Queridos amigos, en este domingo, en el que concluye el Sínodo para la familia en Roma, vamos a escuchar un grito que sale del alma de un hombre ciego llamado Bartimeo: “Hijo de David, Jesús, ten compasión de mí”. En esta frase se condensa el deseo de salvación de la Humanidad que clama a Jesús, dada la angustia que supone caminar en tinieblas. Que el Señor nos dé su luz y finos oídos para escuchar en esta mañana su palabra.
Hoy escucharemos una muy bella del profeta Jeremías, cargada de esperanza. Cuando los profetas querían corregir al pueblo lo hacían con dureza, pero cuando se trataba de alentarlo en las dificultades, sacaban lo mejor de sí mismos. Jeremías entrevé un futuro mejor para el pueblo de Israel, en plena deportación en Babilonia, y grita: “El Señor ha salvado a su pueblo, al resto de Israel”. Dios va a reunir a su pueblo disperso, y “entre ellos hay ciegos y cojos, preñadas y paridas: una gran multitud retorna”. Y se muestra así como un Padre que reúne a sus hijos. Jeremías anunciaba el retorno de Israel en un futuro próximo. Con el salmo 125, vemos ya cumplida la reunificación. La alegría es desbordante: “Cuando el Señor cambió la suerte de Sión, nos parecía soñar: la boca se nos llenaba de risas, la lengua de cantares”. Este acontecimiento fue toda una resurrección para Israel. Con el exilio, todo parecía que se derrumbaba definitivamente, pero ahora surge una nueva primavera, el tiempo de la cosecha: “Al ir, iba llorando, llevando la semilla; al volver, vuelve cantando, trayendo sus gavillas”.
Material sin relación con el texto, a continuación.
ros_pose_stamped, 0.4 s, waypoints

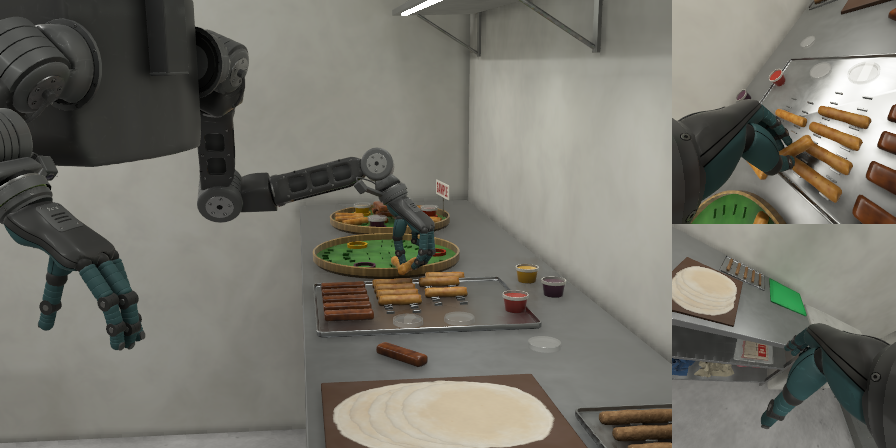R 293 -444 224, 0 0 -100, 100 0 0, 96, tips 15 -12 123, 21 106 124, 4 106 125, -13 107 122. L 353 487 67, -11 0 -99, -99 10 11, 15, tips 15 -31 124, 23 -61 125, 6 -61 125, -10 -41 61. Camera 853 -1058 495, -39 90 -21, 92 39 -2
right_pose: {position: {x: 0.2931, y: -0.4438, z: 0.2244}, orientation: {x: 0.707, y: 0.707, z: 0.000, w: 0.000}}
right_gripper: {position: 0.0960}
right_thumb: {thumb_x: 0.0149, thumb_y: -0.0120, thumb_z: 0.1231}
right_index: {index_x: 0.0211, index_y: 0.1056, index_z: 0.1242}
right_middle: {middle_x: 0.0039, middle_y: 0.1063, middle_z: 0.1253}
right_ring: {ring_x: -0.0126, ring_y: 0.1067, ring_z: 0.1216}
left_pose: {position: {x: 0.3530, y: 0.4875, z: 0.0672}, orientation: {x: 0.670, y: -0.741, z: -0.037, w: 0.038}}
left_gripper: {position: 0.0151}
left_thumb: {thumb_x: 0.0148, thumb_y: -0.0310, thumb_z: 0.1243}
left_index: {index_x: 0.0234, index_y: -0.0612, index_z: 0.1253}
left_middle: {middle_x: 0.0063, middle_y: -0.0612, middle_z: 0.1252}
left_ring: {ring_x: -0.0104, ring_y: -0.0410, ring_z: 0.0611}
La carta a los Hebreos desarrolla un argumento central. El culto del Antiguo Testamento ha desembocado en el ofrecimiento de Cristo en la Cruz. Hacerse cristiano no es renegar de la fe judía sino aceptar la plenitud que el mismo Dios le ha dado enviando a su Hijo. En el pasaje que escucharemos hoy, se destaca que ningún sacerdote lo es por propia iniciativa. “Dios es quien llama”. Así sucede también con Cristo, al que el Padre llamó para ser sumo sacerdote, no ya del orden de Leví, como los sacerdotes de Israel, sino del orden de Melquisedec, es decir, que imitan su gesto de ofrecer pan y vino.
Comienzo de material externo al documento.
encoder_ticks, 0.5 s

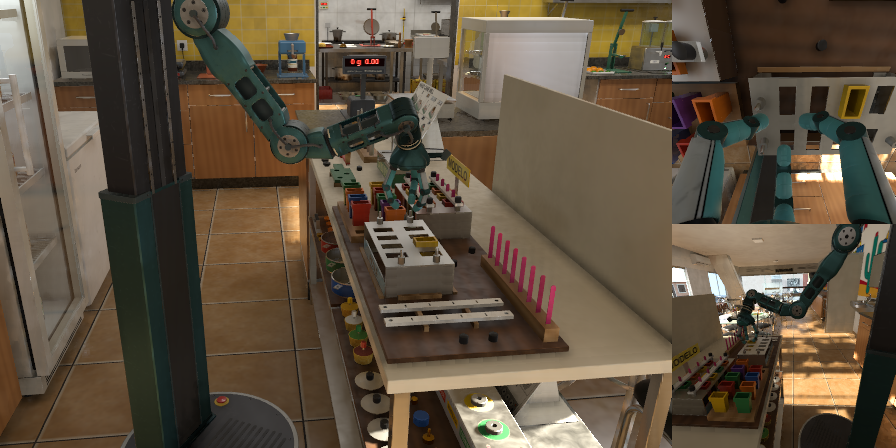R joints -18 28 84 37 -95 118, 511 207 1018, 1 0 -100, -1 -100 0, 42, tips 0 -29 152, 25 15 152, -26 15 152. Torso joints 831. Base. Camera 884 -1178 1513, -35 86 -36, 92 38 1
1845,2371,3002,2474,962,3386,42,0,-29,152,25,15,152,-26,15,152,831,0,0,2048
El Evangelio de hoy se desarrolla camino de Jerusalén, ya en la ciudad próxima de Jericó. Allí Jesús se encuentra con el ciego Bartimeo, cuya súplica, “Hijo de David, Jesús, ten compasión de mí”, ha quedado con una de las oraciones más queridas y repetidas en el pueblo cristiano. Los cristianos orientales, a la repetición incesante de esta sencilla frase, la llaman la “oración del corazón”. Bartimeo pide a Jesús recobrar la vista y éste no tarda en conceder el favor. Es todo un símbolo de la fe. No en vano, los primeros cristianos hablaban del bautismo como de una “iluminación”. Es pasar de las tinieblas a la luz, de la oscuridad a contemplar a Jesús cara a cara.
Queridos amigos, ¿cuáles son nuestros deseos más profundos? Cada mujer y cada hombre posee en su interior el dinamismo del deseo, es decir, una serie de fuerzas e impulsos que nos arrastran por la vida en busca de determinados bienes. Pero, tristemente, tantos de esos bienes nos dejan defraudados y el deseo mengua y se apaga. Santa Teresa de Jesús quiso ser recordada como una mujer de grandes deseos. Deseos como el de Bartimeo, que grita y suplica a Jesús. Quien desea a Jesús para estar con él, para seguirlo, no queda defraudado. Pues Jesús atiende a nuestro deseo y lo cumple, incluso lo fortalece y lo eterniza. Seamos hombres y mujeres de grandes deseos, de buenos deseos. Hoy gritemos con Bartimeo: “Hijo de David, Jesús, ten compasión de mí”. ¡Feliz domingo!